Griswold pointed out that the draft was also sent to Archbishop of
Canterbury Rowan Williams. "I have been in consultation with the Archbishop,
and in a conversation earlier this week he made it clear that the
responsibility for working out a form of extended episcopal ministry lies
within our province," he said. "Indeed, the consultation envisaged in the
statement of the primates following our October meeting is precisely that
and does not involve some kind of direct intervention on his part." Calls
for such direct intervention, either by Williams or the primates, have been
made by various conservative groups within the Episcopal Church.
 
"The matter of Supplemental Episcopal Pastoral Care in the Episcopal Church
is clearly the responsibility of our bishops--to whom is given the ministry
of oversight--and we are obliged to treat it with full seriousness. It is my
firm belief that by exercising generosity and pastoral sensitivity in a
spirit of trust we can meet the  needs of all of our congregations,"

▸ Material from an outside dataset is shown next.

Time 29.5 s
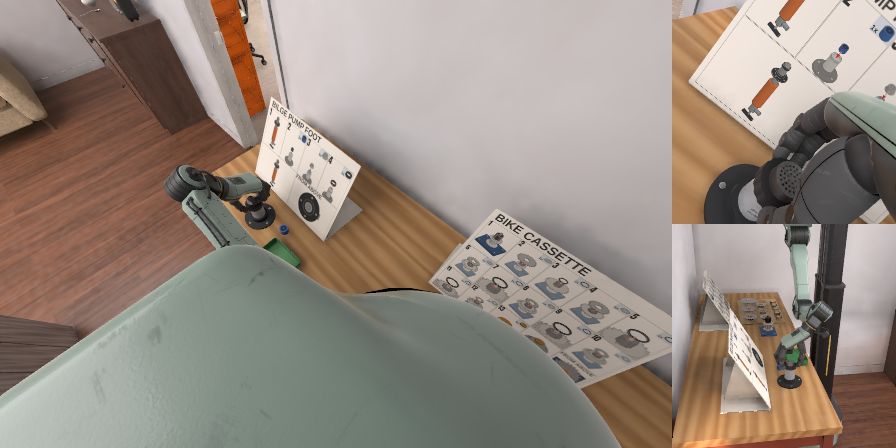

Griswold went on. "I note here how important it is for all of us who hold
jurisdiction to be full partners in this work, regardless of our points of
view. The various speculations about alternative structures and realignments
are unhelpful and draw us away from the hard work we must do together in
order to be faithful as chief pastors to all of our people, and to honor our
call to be ministers of Christ9s reconciling love."-- The Rev. Jan Nunley is
deputy director of Episcopal News Service.